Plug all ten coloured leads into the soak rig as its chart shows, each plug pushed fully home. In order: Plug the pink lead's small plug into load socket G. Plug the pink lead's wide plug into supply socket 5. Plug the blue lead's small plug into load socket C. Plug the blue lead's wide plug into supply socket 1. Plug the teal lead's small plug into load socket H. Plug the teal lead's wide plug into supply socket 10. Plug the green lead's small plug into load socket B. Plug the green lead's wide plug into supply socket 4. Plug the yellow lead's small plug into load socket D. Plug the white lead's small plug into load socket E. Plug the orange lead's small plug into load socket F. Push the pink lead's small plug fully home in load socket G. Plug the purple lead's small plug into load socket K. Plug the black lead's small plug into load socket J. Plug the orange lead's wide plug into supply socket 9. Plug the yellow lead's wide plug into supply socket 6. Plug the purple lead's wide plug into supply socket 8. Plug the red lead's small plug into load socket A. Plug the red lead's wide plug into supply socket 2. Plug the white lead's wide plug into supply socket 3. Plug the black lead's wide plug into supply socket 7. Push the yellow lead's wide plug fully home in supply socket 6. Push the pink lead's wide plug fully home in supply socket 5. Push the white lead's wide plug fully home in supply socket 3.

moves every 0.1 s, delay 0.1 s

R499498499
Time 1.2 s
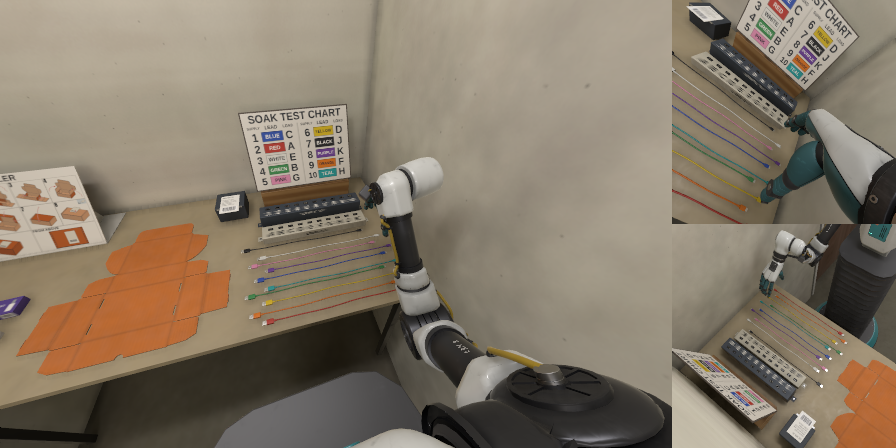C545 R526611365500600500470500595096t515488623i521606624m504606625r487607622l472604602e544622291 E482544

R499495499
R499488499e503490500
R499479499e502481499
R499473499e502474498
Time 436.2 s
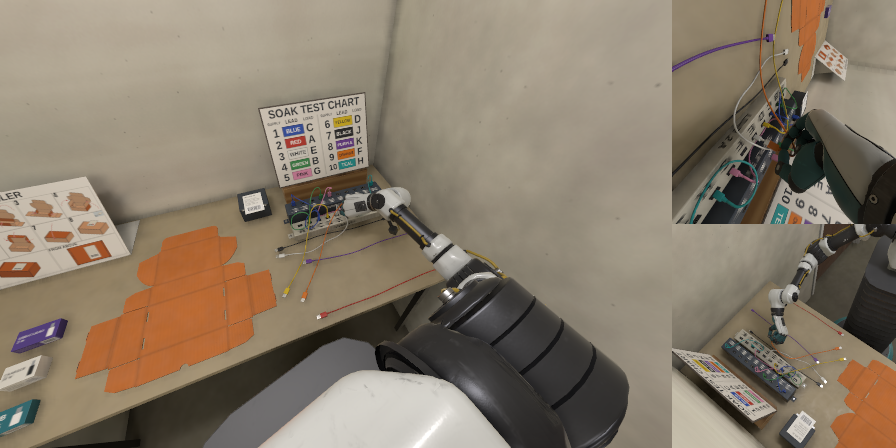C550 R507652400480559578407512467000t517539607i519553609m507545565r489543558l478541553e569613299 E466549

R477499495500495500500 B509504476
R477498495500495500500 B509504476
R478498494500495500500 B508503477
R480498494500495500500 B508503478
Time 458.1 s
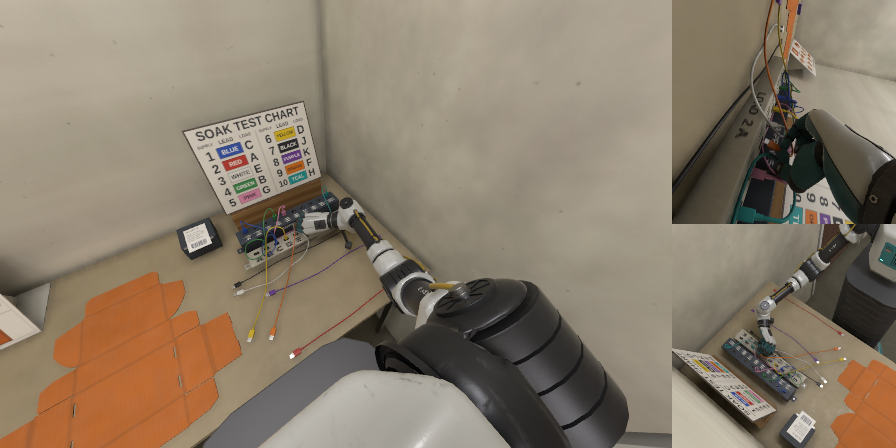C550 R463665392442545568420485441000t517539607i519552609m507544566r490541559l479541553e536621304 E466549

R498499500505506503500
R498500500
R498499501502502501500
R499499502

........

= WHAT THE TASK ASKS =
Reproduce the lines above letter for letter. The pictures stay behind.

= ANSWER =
Plug all ten coloured leads into the soak rig as its chart shows, each plug pushed fully home. In order: Plug the pink lead's small plug into load socket G. Plug the pink lead's wide plug into supply socket 5. Plug the blue lead's small plug into load socket C. Plug the blue lead's wide plug into supply socket 1. Plug the teal lead's small plug into load socket H. Plug the teal lead's wide plug into supply socket 10. Plug the green lead's small plug into load socket B. Plug the green lead's wide plug into supply socket 4. Plug the yellow lead's small plug into load socket D. Plug the white lead's small plug into load socket E. Plug the orange lead's small plug into load socket F. Push the pink lead's small plug fully home in load socket G. Plug the purple lead's small plug into load socket K. Plug the black lead's small plug into load socket J. Plug the orange lead's wide plug into supply socket 9. Plug the yellow lead's wide plug into supply socket 6. Plug the purple lead's wide plug into supply socket 8. Plug the red lead's small plug into load socket A. Plug the red lead's wide plug into supply socket 2. Plug the white lead's wide plug into supply socket 3. Plug the black lead's wide plug into supply socket 7. Push the yellow lead's wide plug fully home in supply socket 6. Push the pink lead's wide plug fully home in supply socket 5. Push the white lead's wide plug fully home in supply socket 3.

moves every 0.1 s, delay 0.1 s

R499498499
Time 1.2 s
C545 R526611365500600500470500595096t515488623i521606624m504606625r487607622l472604602e544622291 E482544

R499495499
R499488499e503490500
R499479499e502481499
R499473499e502474498
Time 436.2 s
C550 R507652400480559578407512467000t517539607i519553609m507545565r489543558l478541553e569613299 E466549

R477499495500495500500 B509504476
R477498495500495500500 B509504476
R478498494500495500500 B508503477
R480498494500495500500 B508503478
Time 458.1 s
C550 R463665392442545568420485441000t517539607i519552609m507544566r490541559l479541553e536621304 E466549

R498499500505506503500
R498500500
R498499501502502501500
R499499502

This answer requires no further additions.